Impact: Large, rigorously adjusted observational analysis informs sedation choice in a high-risk sepsis population and proposes a plausible metabolic mechanism.
Clinical Implications: Favor propofol over midazolam for sedation in S-AKI when feasible; monitor and mitigate metabolic acidosis, while awaiting prospective trials to confirm causality.
Key Findings
- Among 3335 S-AKI patients, midazolam monotherapy (HR 1.945) and combination therapy (HR 1.573) were associated with higher 30-day mortality than propofol monotherapy after multivariable adjustment.
- Results remained consistent after inverse probability of treatment weighting and across subgroups.
- Mediation analysis indicated metabolic acidosis mediated 15.84% (midazolam alone) and 10.21% (combination) of the increased mortality risk.
Methodological Strengths
- Large ICU database (MIMIC-IV) with robust multivariable adjustment and IPTW
- Use of survival analyses and mediation analysis to explore mechanisms
Limitations
- Observational design susceptible to residual confounding and confounding by indication
- Single health system dataset limits generalizability; dosing and sedation depth details may be incomplete
Future Directions: Prospective, ideally randomized trials comparing sedation strategies in S-AKI with standardized monitoring of acid-base status and kidney outcomes.
INTRODUCTION: Propofol and midazolam are commonly used sedatives in patients with sepsis-associated acute kidney injury (S-AKI), yet the association of their combined use on patient prognosis remains unclear. This study aimed to compare the associations of propofol monotherapy, midazolam monotherapy, and their combination with 30-day mortality in S-AKI patients. METHODS: This study analyzed 3335 S-AKI patients from the Medical Information Mart for Intensive Care IV database, categorized by sedation strategy: no sedation, propofol alone, midazolam alone, or combination therapy. The primary outcome was 30-day all-cause mortality. Associations were assessed using Kaplan-Meier survival analysis, Cox proportional hazards models, and inverse probability of treatment weighting. Subgroup and mediation analyses were also performed.
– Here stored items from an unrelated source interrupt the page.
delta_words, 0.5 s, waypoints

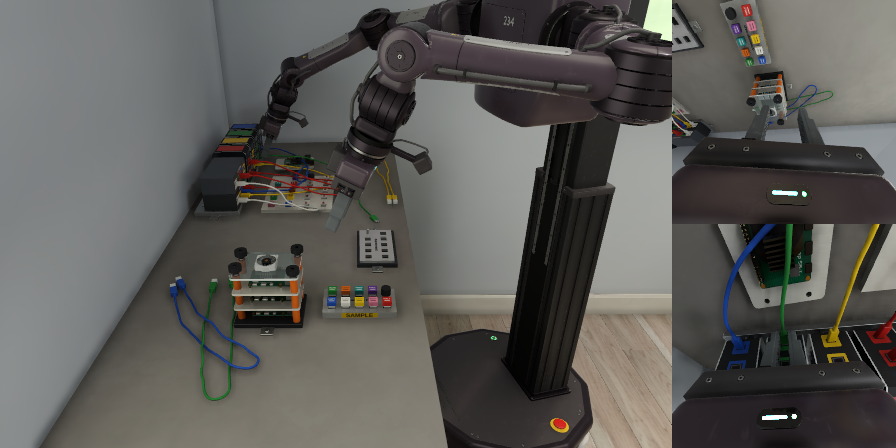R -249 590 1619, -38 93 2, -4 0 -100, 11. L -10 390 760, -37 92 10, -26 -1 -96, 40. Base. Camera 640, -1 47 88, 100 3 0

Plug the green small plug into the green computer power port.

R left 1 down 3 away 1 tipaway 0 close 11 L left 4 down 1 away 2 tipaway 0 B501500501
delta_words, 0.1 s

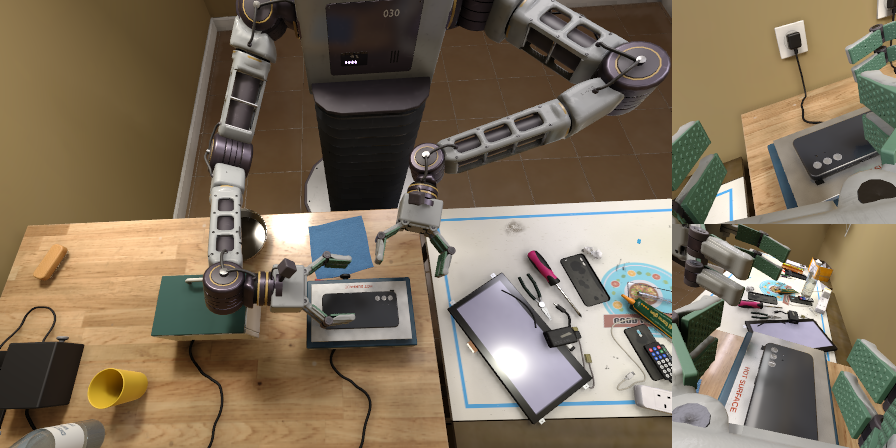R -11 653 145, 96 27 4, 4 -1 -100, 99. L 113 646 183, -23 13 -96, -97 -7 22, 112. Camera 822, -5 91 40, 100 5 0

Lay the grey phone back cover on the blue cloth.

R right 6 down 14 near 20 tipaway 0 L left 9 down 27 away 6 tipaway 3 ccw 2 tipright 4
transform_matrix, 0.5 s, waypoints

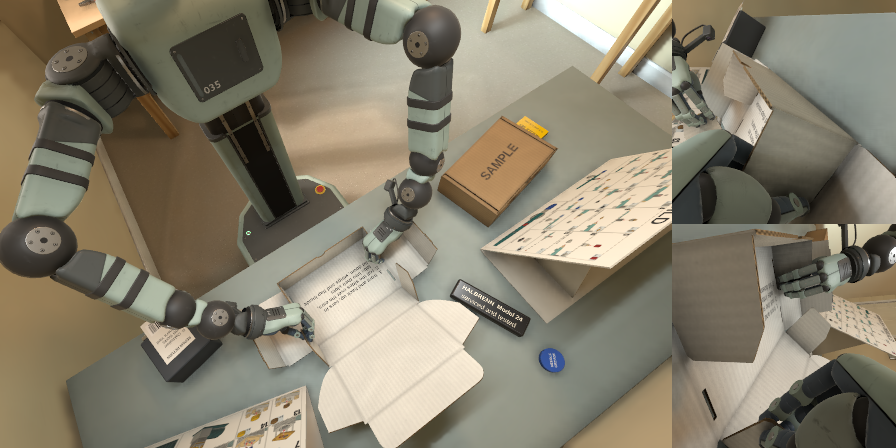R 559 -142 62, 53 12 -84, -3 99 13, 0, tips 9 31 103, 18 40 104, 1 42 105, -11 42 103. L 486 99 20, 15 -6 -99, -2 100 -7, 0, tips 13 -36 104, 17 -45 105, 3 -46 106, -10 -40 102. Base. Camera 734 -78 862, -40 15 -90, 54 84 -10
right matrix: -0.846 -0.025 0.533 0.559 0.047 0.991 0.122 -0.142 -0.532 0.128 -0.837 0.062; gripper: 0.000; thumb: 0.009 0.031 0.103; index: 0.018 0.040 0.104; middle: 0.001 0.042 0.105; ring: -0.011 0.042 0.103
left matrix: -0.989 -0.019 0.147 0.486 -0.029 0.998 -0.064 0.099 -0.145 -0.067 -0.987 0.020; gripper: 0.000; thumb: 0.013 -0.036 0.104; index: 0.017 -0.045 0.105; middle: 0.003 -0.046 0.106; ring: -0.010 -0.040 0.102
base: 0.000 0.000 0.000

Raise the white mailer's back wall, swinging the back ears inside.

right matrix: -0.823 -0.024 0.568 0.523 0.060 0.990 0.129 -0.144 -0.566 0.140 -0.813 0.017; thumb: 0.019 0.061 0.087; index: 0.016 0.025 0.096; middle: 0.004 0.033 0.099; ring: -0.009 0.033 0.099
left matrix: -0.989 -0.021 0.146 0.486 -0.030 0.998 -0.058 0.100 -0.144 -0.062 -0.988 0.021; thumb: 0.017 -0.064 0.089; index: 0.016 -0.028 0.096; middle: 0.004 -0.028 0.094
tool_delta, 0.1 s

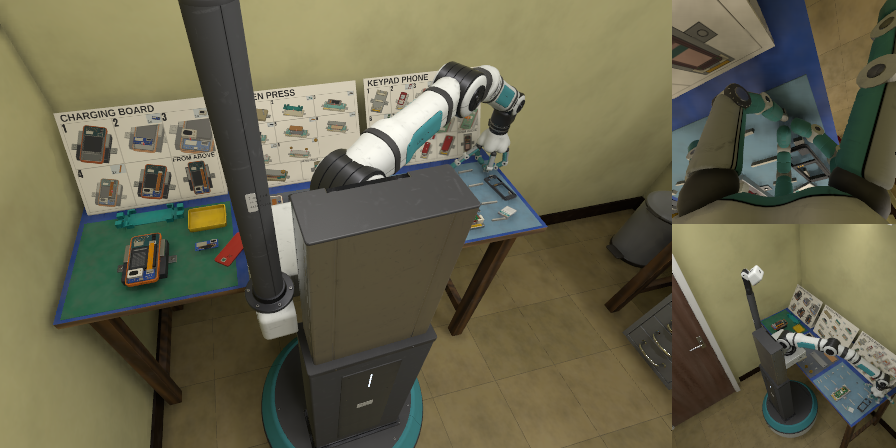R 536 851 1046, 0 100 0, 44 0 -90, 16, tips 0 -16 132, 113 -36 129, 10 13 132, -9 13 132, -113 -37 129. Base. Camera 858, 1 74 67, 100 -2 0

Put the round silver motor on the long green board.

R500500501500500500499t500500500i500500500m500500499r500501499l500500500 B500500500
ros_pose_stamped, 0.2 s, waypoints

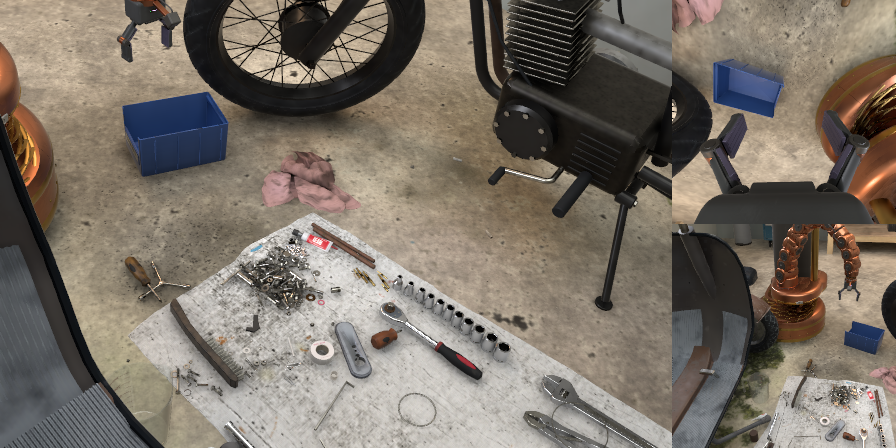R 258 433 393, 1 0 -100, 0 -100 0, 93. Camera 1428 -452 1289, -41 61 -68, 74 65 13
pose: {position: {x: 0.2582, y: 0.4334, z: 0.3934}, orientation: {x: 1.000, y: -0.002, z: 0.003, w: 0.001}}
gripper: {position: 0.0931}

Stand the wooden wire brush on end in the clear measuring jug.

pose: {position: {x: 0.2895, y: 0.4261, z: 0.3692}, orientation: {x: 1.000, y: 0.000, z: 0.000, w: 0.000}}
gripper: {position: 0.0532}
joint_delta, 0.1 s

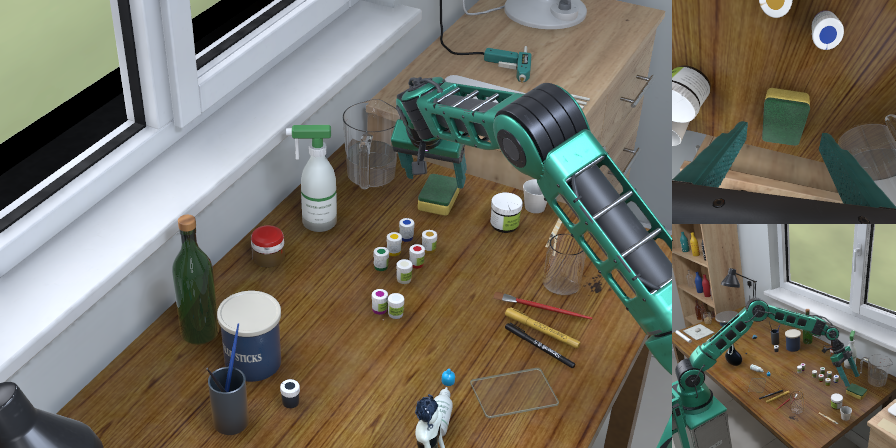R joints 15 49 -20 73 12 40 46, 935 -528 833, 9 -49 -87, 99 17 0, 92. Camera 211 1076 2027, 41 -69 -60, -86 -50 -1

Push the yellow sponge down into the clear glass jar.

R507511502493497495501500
RESULTS: After multivariable adjustment, both midazolam monotherapy (hazard ratio [HR] = 1.945, 95% confidence interval: 1.519-2.490) and combination therapy (HR = 1.573, 95% confidence interval: 1.275-1.942) were associated with significantly increased 30-day mortality risk compared to propofol monotherapy. This finding was consistent after inverse probability of treatment weighting (HR = 1.742 and 1.328, respectively). Subgroup analyses generally supported this trend across different populations. Mediation analysis indicated that metabolic acidosis significantly mediated part of the increased mortality risk associated with midazolam (alone: 15.84%; combined: 10.21%). CONCLUSIONS: Propofol monotherapy was associated with more significant survival benefits compared to midazolam monotherapy or combination therapy. Metabolic acidosis is a key pathological mechanism mediating this difference, which has important guiding value for improving the prognosis of this high-risk population.